Par Benman - 26-12-2020 22:44:26 - 7 commentaires
Oui, la musique symphonique est une invention incroyable, qui permet d’obtenir une variété quasi infinie de sonorités et de conversations.
Mais la musique symphonique, comme tout phénomène de masse peut aussi lasser. Les individualités peinent à s’exprimer et sortir de la nasse.
Les musiciens ont créé le concerto, qui permet à un soliste de briller. Mais quelle injustice pour le reste des musiciens, qui servent de faire-valoir au héros qui brille sur leur do ou leur sol.
Alors les musiciens ont inventé la musique de chambre, et en particulier le quatuor à cordes.
Un quatuor à cordes est en général constitué de 2 violons qui se répondent, un alto, plus grave, qui a sa partie, et un violoncelle, majestueux, qui sert de base à tout ce beau monde.
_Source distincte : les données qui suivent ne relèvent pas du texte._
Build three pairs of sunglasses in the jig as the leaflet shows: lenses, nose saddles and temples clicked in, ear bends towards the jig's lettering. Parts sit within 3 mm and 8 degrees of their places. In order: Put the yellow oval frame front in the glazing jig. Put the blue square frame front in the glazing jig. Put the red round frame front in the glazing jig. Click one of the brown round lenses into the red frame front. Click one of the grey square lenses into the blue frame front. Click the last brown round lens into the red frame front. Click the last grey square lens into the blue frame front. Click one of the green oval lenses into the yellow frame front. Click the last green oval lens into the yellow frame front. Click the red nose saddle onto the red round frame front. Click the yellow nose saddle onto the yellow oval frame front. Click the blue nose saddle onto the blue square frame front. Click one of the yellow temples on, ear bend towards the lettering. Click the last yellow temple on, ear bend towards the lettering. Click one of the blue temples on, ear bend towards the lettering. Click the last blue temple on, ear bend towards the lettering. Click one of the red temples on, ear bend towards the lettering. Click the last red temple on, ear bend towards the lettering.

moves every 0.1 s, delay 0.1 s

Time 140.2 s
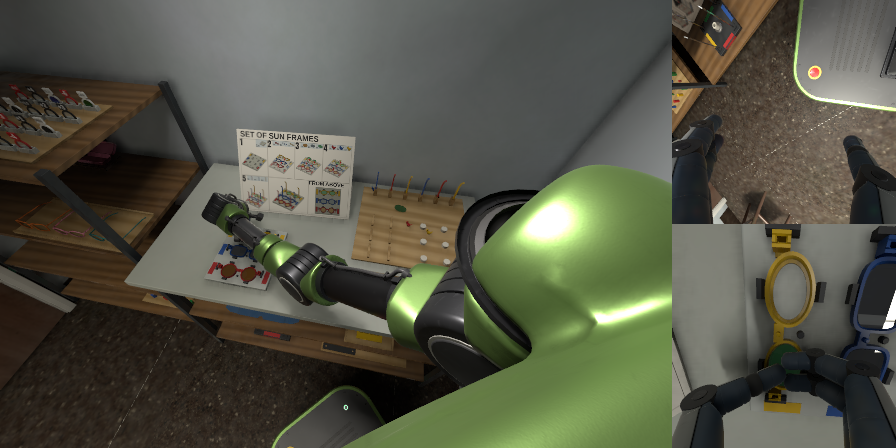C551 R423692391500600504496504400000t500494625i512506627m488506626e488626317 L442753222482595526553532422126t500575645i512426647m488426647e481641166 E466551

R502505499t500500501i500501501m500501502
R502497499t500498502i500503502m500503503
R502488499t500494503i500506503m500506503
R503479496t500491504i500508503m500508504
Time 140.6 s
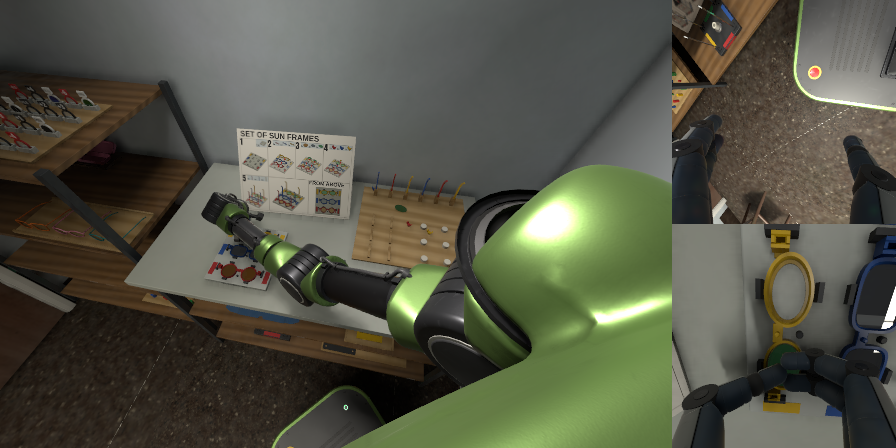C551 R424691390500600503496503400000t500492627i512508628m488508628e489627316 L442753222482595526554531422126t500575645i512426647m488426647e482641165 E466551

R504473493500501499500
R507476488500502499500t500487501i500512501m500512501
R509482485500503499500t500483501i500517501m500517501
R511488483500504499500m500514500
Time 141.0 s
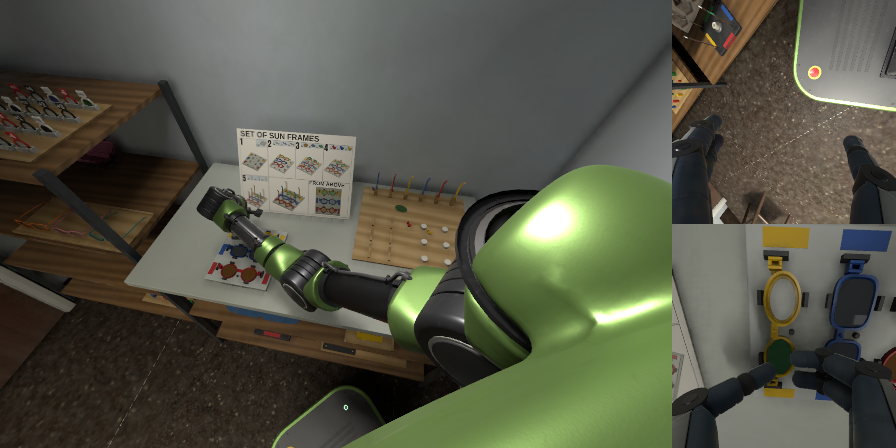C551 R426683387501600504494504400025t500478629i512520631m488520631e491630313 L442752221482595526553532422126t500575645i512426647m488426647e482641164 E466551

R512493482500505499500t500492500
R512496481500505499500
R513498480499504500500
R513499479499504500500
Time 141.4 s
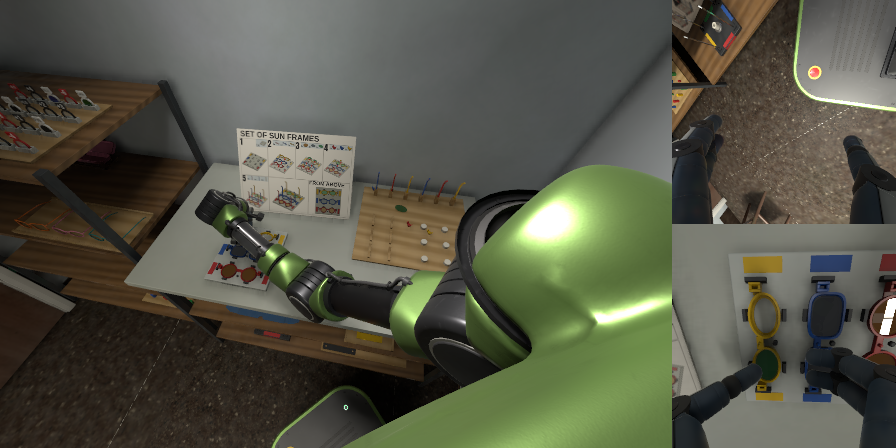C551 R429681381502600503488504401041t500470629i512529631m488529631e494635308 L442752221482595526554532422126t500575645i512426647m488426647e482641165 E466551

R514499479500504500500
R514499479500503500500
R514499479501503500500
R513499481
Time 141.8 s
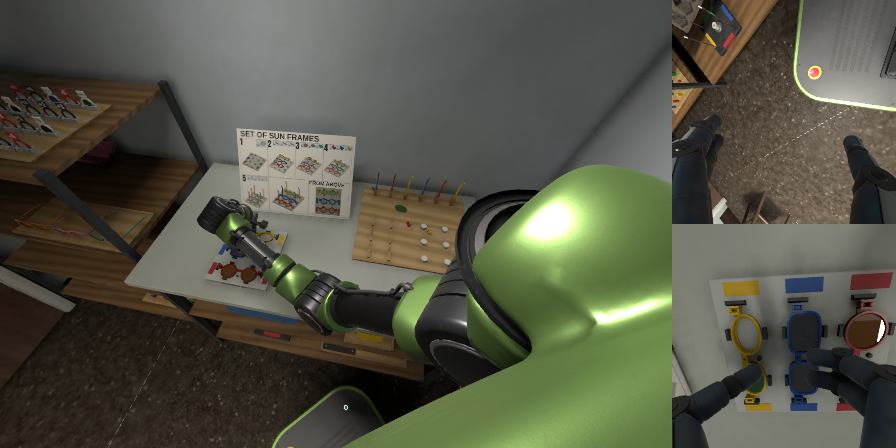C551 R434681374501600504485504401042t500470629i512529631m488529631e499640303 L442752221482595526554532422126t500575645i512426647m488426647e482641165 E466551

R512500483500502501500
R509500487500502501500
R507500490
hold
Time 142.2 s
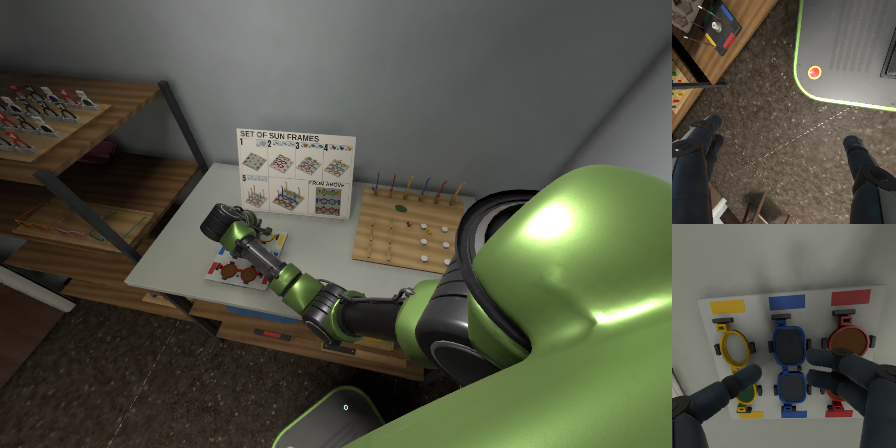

Mais surtout dans un quatuor, les individualités sont magnifiées par la puissance du collectif. Chacun soutient l’autre tout en enrichissant sa partie.
C’est la puissance du groupe qui créé l’émotion et la vitalité du morceau.
Tout bon quatuor comporte des parties rapides dans lesquelles les musiciens virtuoses font admirer leur technique un peu sur le modèle du fractionné sur piste, et des mouvements plus lents, où les musiciens les plus sensibles vont pouvoir faire admirer la richesse de leurs sonorités, en douceur et avec patience, un peu comme un coureur fait ses gammes en endurance fondamentale.
Dans le quatuor classique, 3 grands compositeurs dominent la production, car ils ont donné leurs lettres de noblesse à cet art : Haydn, Mozart et Beethoven.
Oui, Bach n’a pas tout inventé dans la musique dite « classique »
Mais puisqu’il faut donner des avis, pour moi celui qui me procure le plus de bonheur et de curiosité, c’est le quatuor en fa majeur de Maurice Ravel, qu’il composa en 1903 à l’âge de 27 ans.
Ce n’est pas du tout un quatuor classique ou ordinaire. Sa structure musicale est très complexe et casse les codes du classicisme.
Tout le monde, de ravel, connait évidemment le bolero. Cette musique entêtante qui est devenue un tube absolu, a fait un peu oublier quel génie a pu être par Ravel.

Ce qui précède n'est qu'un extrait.